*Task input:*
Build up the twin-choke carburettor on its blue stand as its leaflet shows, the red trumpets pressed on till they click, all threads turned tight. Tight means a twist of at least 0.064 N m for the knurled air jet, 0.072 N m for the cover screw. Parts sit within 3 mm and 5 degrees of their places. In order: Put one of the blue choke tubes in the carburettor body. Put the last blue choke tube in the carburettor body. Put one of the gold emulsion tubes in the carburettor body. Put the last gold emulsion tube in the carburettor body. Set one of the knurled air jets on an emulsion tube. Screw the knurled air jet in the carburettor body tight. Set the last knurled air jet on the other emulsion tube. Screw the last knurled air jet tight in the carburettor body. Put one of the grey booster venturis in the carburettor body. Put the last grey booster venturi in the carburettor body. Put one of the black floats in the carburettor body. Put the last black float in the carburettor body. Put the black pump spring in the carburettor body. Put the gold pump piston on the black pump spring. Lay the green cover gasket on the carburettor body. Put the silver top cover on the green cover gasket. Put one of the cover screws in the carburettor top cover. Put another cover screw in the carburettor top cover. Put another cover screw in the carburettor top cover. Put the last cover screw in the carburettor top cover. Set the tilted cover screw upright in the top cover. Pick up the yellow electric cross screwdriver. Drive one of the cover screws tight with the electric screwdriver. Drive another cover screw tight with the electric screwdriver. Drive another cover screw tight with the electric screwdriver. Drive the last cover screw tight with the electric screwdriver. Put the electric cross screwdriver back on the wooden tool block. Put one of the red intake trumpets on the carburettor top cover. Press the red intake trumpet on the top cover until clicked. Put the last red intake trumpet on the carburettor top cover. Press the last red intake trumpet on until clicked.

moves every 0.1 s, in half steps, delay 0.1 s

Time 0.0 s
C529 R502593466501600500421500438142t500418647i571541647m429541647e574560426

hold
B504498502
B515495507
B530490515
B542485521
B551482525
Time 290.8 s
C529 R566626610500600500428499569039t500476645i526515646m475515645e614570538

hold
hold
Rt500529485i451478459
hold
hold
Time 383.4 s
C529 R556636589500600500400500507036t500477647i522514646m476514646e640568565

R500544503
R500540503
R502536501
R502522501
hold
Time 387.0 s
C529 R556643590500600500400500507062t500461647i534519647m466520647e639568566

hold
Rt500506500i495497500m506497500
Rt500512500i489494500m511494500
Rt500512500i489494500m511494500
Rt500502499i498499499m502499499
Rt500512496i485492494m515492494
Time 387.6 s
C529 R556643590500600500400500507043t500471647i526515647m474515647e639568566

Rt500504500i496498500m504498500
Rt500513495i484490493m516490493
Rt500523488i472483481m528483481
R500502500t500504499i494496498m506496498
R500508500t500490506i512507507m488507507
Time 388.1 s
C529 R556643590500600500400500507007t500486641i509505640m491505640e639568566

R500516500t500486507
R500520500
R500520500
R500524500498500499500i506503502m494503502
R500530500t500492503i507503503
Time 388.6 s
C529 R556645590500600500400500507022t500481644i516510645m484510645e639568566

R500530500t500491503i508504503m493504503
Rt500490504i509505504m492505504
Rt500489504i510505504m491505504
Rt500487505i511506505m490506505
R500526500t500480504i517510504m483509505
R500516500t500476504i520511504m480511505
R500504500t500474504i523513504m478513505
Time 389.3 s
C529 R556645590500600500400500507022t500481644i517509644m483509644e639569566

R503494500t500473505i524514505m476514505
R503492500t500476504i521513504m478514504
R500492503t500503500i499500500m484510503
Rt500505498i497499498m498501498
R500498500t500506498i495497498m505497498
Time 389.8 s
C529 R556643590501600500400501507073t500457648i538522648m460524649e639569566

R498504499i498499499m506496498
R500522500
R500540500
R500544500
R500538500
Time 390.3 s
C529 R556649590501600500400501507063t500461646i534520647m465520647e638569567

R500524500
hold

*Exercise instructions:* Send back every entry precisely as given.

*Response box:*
Build up the twin-choke carburettor on its blue stand as its leaflet shows, the red trumpets pressed on till they click, all threads turned tight. Tight means a twist of at least 0.064 N m for the knurled air jet, 0.072 N m for the cover screw. Parts sit within 3 mm and 5 degrees of their places. In order: Put one of the blue choke tubes in the carburettor body. Put the last blue choke tube in the carburettor body. Put one of the gold emulsion tubes in the carburettor body. Put the last gold emulsion tube in the carburettor body. Set one of the knurled air jets on an emulsion tube. Screw the knurled air jet in the carburettor body tight. Set the last knurled air jet on the other emulsion tube. Screw the last knurled air jet tight in the carburettor body. Put one of the grey booster venturis in the carburettor body. Put the last grey booster venturi in the carburettor body. Put one of the black floats in the carburettor body. Put the last black float in the carburettor body. Put the black pump spring in the carburettor body. Put the gold pump piston on the black pump spring. Lay the green cover gasket on the carburettor body. Put the silver top cover on the green cover gasket. Put one of the cover screws in the carburettor top cover. Put another cover screw in the carburettor top cover. Put another cover screw in the carburettor top cover. Put the last cover screw in the carburettor top cover. Set the tilted cover screw upright in the top cover. Pick up the yellow electric cross screwdriver. Drive one of the cover screws tight with the electric screwdriver. Drive another cover screw tight with the electric screwdriver. Drive another cover screw tight with the electric screwdriver. Drive the last cover screw tight with the electric screwdriver. Put the electric cross screwdriver back on the wooden tool block. Put one of the red intake trumpets on the carburettor top cover. Press the red intake trumpet on the top cover until clicked. Put the last red intake trumpet on the carburettor top cover. Press the last red intake trumpet on until clicked.

moves every 0.1 s, in half steps, delay 0.1 s

Time 0.0 s
C529 R502593466501600500421500438142t500418647i571541647m429541647e574560426

hold
B504498502
B515495507
B530490515
B542485521
B551482525
Time 290.8 s
C529 R566626610500600500428499569039t500476645i526515646m475515645e614570538

hold
hold
Rt500529485i451478459
hold
hold
Time 383.4 s
C529 R556636589500600500400500507036t500477647i522514646m476514646e640568565

R500544503
R500540503
R502536501
R502522501
hold
Time 387.0 s
C529 R556643590500600500400500507062t500461647i534519647m466520647e639568566

hold
Rt500506500i495497500m506497500
Rt500512500i489494500m511494500
Rt500512500i489494500m511494500
Rt500502499i498499499m502499499
Rt500512496i485492494m515492494
Time 387.6 s
C529 R556643590500600500400500507043t500471647i526515647m474515647e639568566

Rt500504500i496498500m504498500
Rt500513495i484490493m516490493
Rt500523488i472483481m528483481
R500502500t500504499i494496498m506496498
R500508500t500490506i512507507m488507507
Time 388.1 s
C529 R556643590500600500400500507007t500486641i509505640m491505640e639568566

R500516500t500486507
R500520500
R500520500
R500524500498500499500i506503502m494503502
R500530500t500492503i507503503
Time 388.6 s
C529 R556645590500600500400500507022t500481644i516510645m484510645e639568566

R500530500t500491503i508504503m493504503
Rt500490504i509505504m492505504
Rt500489504i510505504m491505504
Rt500487505i511506505m490506505
R500526500t500480504i517510504m483509505
R500516500t500476504i520511504m480511505
R500504500t500474504i523513504m478513505
Time 389.3 s
C529 R556645590500600500400500507022t500481644i517509644m483509644e639569566

R503494500t500473505i524514505m476514505
R503492500t500476504i521513504m478514504
R500492503t500503500i499500500m484510503
Rt500505498i497499498m498501498
R500498500t500506498i495497498m505497498
Time 389.8 s
C529 R556643590501600500400501507073t500457648i538522648m460524649e639569566

R498504499i498499499m506496498
R500522500
R500540500
R500544500
R500538500
Time 390.3 s
C529 R556649590501600500400501507063t500461646i534520647m465520647e638569567

R500524500
hold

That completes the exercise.